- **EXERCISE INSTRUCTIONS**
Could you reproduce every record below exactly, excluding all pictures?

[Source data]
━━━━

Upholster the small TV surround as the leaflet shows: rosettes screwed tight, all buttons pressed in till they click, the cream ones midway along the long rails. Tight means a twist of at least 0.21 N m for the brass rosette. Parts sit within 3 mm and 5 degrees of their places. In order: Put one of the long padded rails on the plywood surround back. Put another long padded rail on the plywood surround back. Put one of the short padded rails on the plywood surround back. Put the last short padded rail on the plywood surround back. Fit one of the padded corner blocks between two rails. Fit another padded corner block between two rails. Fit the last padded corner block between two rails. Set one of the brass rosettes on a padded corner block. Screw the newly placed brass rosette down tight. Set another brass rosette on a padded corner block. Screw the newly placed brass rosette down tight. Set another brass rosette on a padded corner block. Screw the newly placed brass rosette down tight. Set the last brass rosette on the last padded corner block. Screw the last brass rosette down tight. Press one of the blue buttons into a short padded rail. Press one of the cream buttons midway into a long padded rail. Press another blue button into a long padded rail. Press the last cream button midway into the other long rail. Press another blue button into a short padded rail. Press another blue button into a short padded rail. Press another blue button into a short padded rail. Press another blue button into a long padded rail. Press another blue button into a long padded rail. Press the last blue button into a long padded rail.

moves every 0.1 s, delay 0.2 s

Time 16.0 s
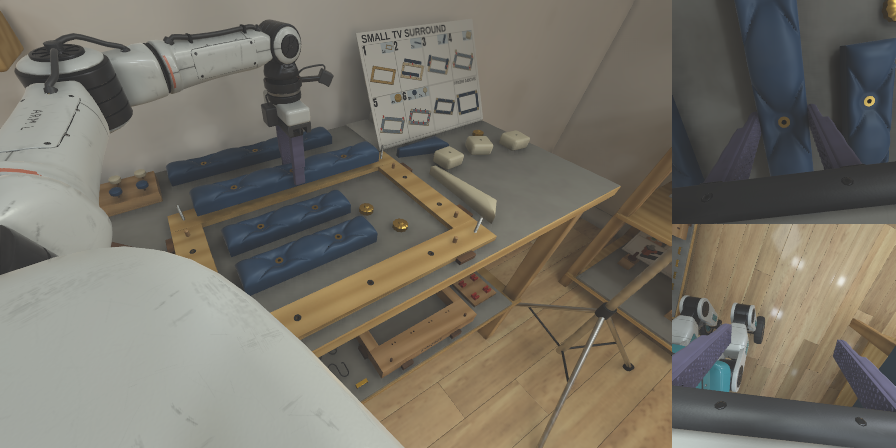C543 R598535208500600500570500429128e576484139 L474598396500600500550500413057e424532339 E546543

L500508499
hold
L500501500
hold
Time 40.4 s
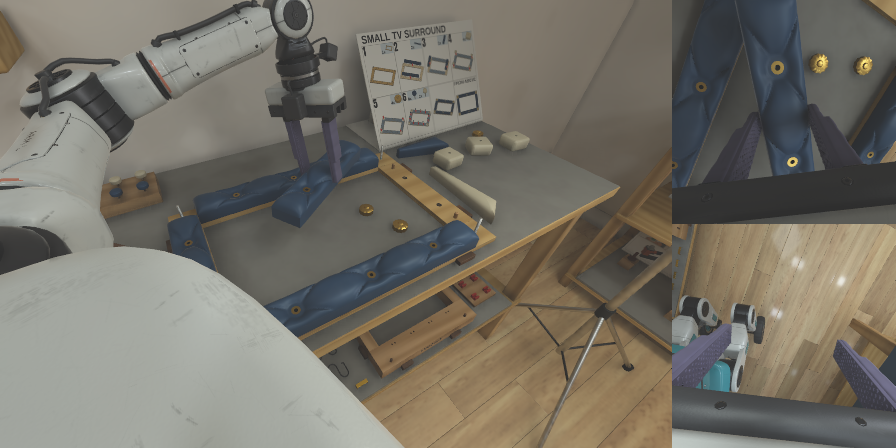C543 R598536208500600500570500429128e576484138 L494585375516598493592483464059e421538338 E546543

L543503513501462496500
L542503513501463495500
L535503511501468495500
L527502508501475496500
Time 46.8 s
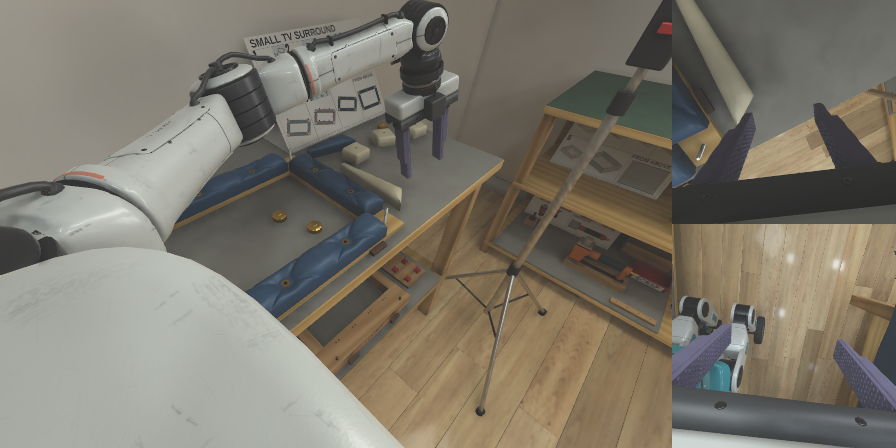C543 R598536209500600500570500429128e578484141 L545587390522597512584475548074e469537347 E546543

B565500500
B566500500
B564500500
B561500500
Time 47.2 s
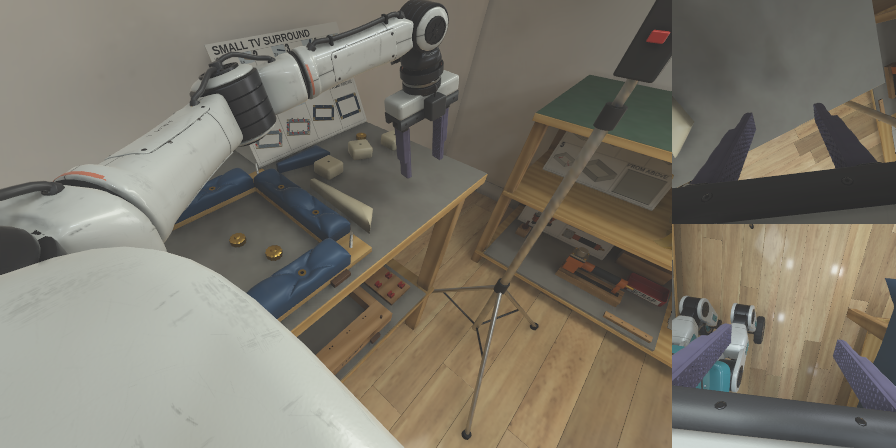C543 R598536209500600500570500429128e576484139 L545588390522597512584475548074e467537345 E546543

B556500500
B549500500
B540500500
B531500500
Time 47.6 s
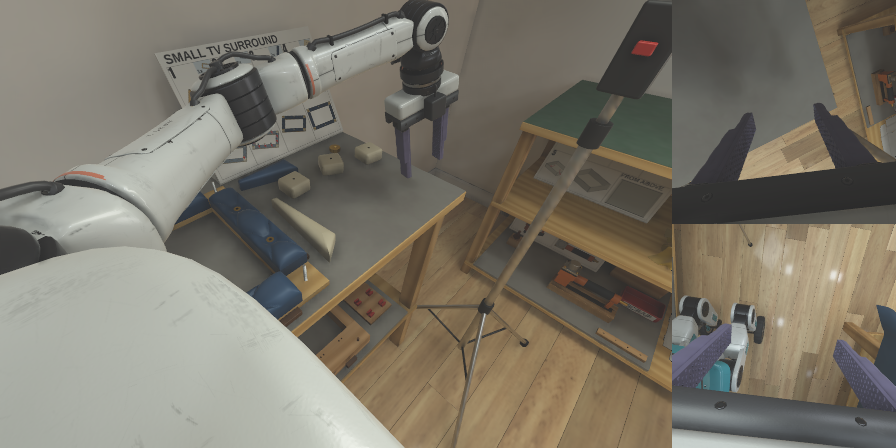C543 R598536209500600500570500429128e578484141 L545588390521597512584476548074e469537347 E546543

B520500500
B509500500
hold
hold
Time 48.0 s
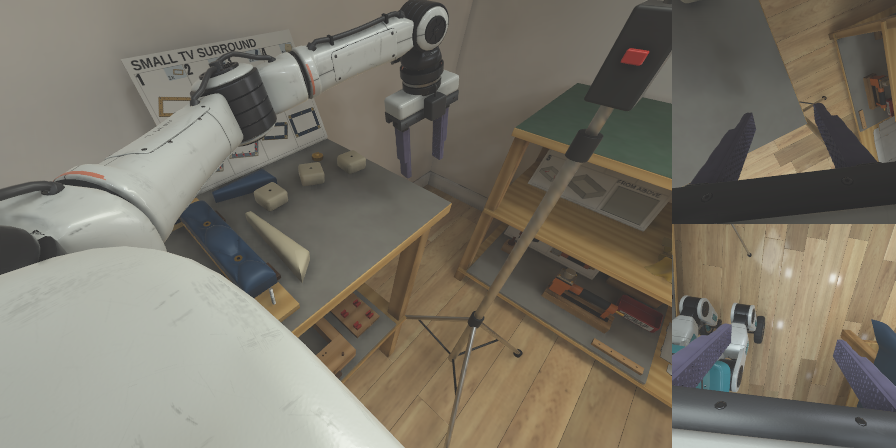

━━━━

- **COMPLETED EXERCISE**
Upholster the small TV surround as the leaflet shows: rosettes screwed tight, all buttons pressed in till they click, the cream ones midway along the long rails. Tight means a twist of at least 0.21 N m for the brass rosette. Parts sit within 3 mm and 5 degrees of their places. In order: Put one of the long padded rails on the plywood surround back. Put another long padded rail on the plywood surround back. Put one of the short padded rails on the plywood surround back. Put the last short padded rail on the plywood surround back. Fit one of the padded corner blocks between two rails. Fit another padded corner block between two rails. Fit the last padded corner block between two rails. Set one of the brass rosettes on a padded corner block. Screw the newly placed brass rosette down tight. Set another brass rosette on a padded corner block. Screw the newly placed brass rosette down tight. Set another brass rosette on a padded corner block. Screw the newly placed brass rosette down tight. Set the last brass rosette on the last padded corner block. Screw the last brass rosette down tight. Press one of the blue buttons into a short padded rail. Press one of the cream buttons midway into a long padded rail. Press another blue button into a long padded rail. Press the last cream button midway into the other long rail. Press another blue button into a short padded rail. Press another blue button into a short padded rail. Press another blue button into a short padded rail. Press another blue button into a long padded rail. Press another blue button into a long padded rail. Press the last blue button into a long padded rail.

moves every 0.1 s, delay 0.2 s

Time 16.0 s
C543 R598535208500600500570500429128e576484139 L474598396500600500550500413057e424532339 E546543

L500508499
hold
L500501500
hold
Time 40.4 s
C543 R598536208500600500570500429128e576484138 L494585375516598493592483464059e421538338 E546543

L543503513501462496500
L542503513501463495500
L535503511501468495500
L527502508501475496500
Time 46.8 s
C543 R598536209500600500570500429128e578484141 L545587390522597512584475548074e469537347 E546543

B565500500
B566500500
B564500500
B561500500
Time 47.2 s
C543 R598536209500600500570500429128e576484139 L545588390522597512584475548074e467537345 E546543

B556500500
B549500500
B540500500
B531500500
Time 47.6 s
C543 R598536209500600500570500429128e578484141 L545588390521597512584476548074e469537347 E546543

B520500500
B509500500
hold
hold
Time 48.0 s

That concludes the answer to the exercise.